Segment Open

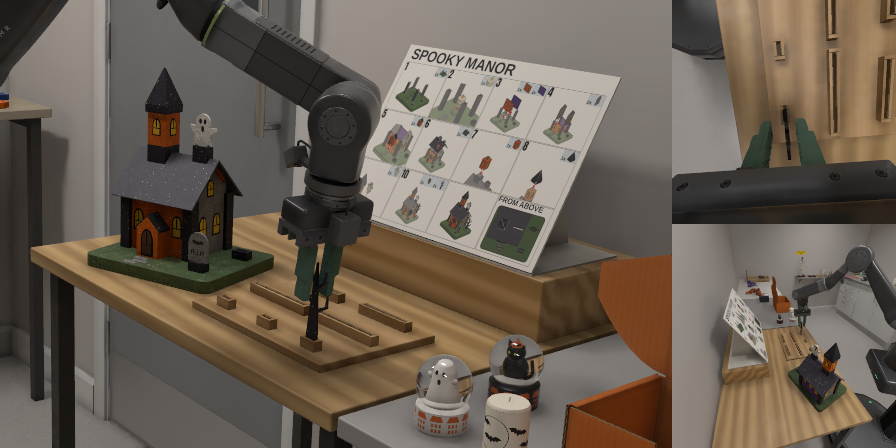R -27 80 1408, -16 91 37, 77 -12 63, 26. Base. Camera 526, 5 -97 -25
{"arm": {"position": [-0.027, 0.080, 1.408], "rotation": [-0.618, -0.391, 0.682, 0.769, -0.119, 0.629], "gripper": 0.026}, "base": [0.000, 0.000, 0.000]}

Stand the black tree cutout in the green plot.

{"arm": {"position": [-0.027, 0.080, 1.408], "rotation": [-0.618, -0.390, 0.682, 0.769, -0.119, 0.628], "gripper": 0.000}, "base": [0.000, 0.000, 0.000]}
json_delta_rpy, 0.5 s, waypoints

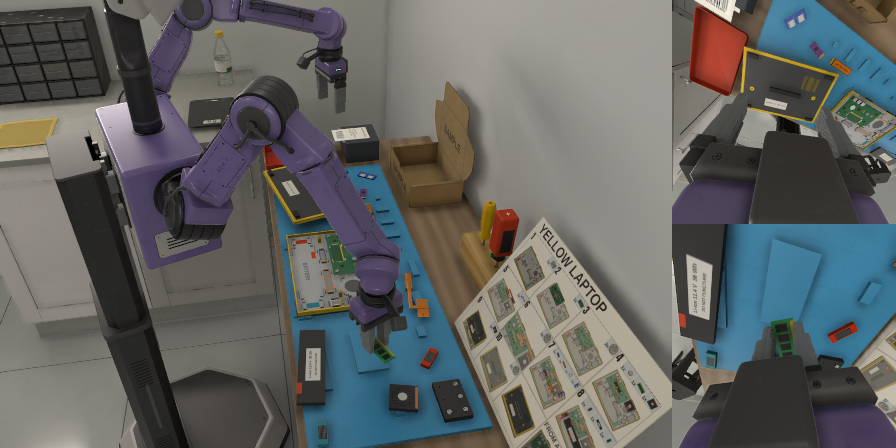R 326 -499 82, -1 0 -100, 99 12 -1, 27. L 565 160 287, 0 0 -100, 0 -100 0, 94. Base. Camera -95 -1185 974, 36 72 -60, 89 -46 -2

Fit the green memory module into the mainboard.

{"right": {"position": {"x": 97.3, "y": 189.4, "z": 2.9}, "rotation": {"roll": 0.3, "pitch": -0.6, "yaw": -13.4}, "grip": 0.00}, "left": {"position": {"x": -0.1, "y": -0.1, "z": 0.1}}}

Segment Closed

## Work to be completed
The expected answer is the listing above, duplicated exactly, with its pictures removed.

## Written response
R -27 80 1408, -16 91 37, 77 -12 63, 26. Base. Camera 526, 5 -97 -25
{"arm": {"position": [-0.027, 0.080, 1.408], "rotation": [-0.618, -0.391, 0.682, 0.769, -0.119, 0.629], "gripper": 0.026}, "base": [0.000, 0.000, 0.000]}

Stand the black tree cutout in the green plot.

{"arm": {"position": [-0.027, 0.080, 1.408], "rotation": [-0.618, -0.390, 0.682, 0.769, -0.119, 0.628], "gripper": 0.000}, "base": [0.000, 0.000, 0.000]}
json_delta_rpy, 0.5 s, waypoints

R 326 -499 82, -1 0 -100, 99 12 -1, 27. L 565 160 287, 0 0 -100, 0 -100 0, 94. Base. Camera -95 -1185 974, 36 72 -60, 89 -46 -2

Fit the green memory module into the mainboard.

{"right": {"position": {"x": 97.3, "y": 189.4, "z": 2.9}, "rotation": {"roll": 0.3, "pitch": -0.6, "yaw": -13.4}, "grip": 0.00}, "left": {"position": {"x": -0.1, "y": -0.1, "z": 0.1}}}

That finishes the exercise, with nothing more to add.